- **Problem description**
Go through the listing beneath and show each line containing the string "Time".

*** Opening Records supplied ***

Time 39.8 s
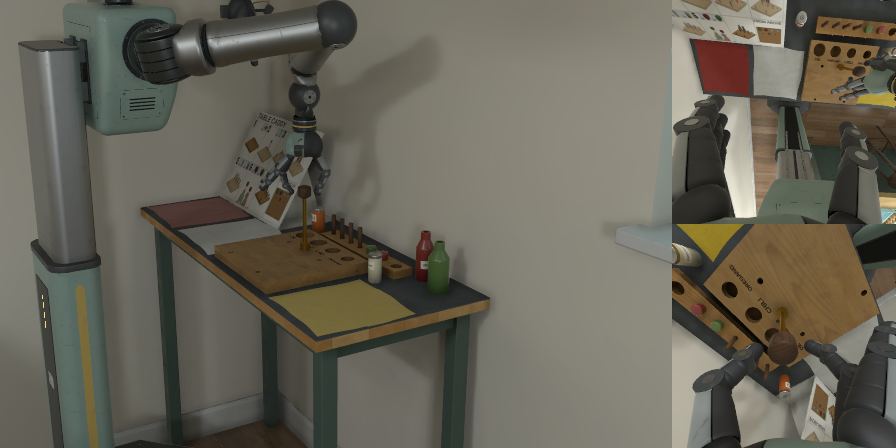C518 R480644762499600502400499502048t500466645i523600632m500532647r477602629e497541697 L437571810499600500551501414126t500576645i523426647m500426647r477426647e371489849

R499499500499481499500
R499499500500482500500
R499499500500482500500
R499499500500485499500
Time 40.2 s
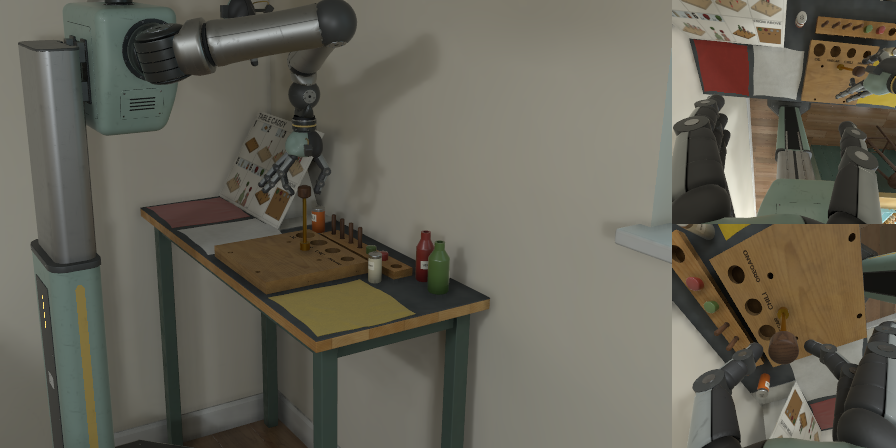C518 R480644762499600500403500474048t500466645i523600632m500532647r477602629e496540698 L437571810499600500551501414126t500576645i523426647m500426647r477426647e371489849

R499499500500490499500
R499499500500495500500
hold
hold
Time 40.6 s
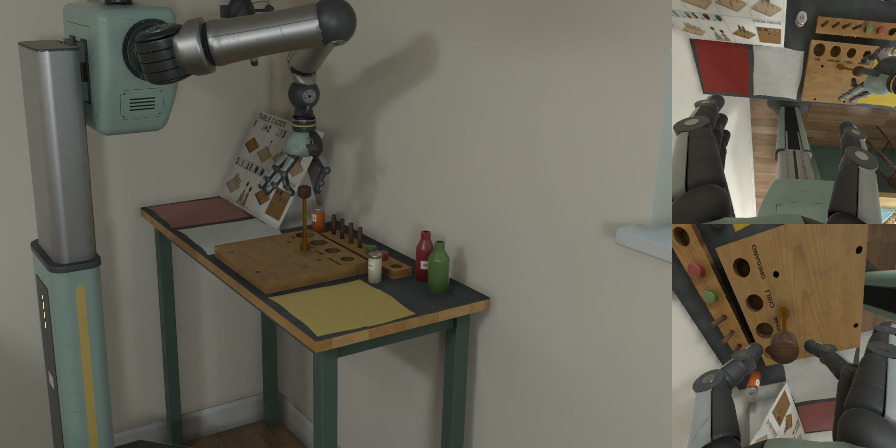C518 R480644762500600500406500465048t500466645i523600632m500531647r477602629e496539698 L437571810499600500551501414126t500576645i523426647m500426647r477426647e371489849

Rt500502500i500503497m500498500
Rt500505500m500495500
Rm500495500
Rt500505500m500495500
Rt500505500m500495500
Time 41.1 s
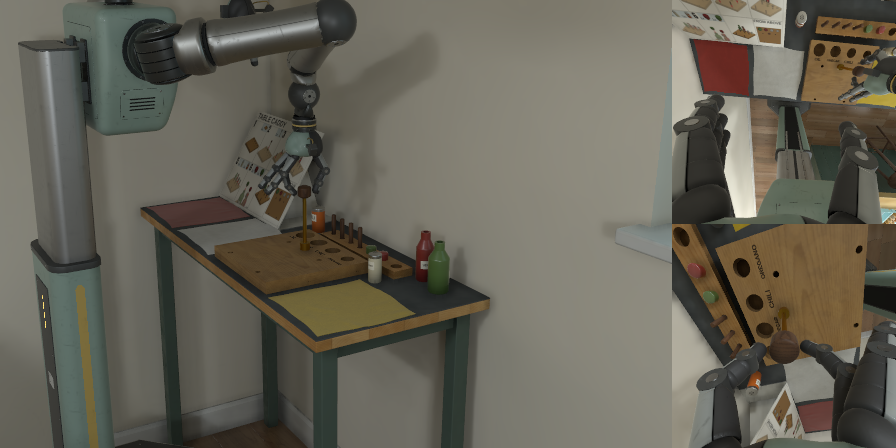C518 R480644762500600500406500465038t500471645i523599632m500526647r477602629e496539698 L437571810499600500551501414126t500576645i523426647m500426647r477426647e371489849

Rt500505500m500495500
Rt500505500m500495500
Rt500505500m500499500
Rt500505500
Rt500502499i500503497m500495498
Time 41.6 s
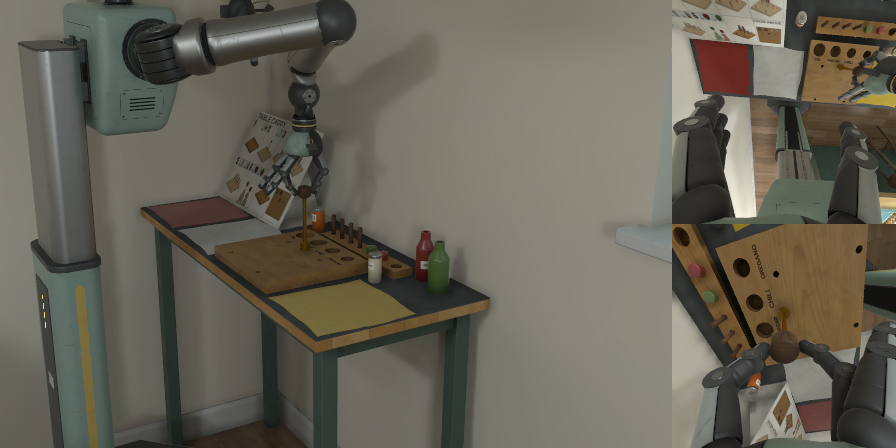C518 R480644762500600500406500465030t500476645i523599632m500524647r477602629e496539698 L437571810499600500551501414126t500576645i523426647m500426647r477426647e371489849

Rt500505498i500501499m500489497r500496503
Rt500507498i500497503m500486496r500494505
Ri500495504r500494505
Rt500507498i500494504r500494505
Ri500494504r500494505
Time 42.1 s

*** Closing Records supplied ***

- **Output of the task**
Time 39.8 s
Time 40.2 s
Time 40.6 s
Time 41.1 s
Time 41.6 s
Time 42.1 s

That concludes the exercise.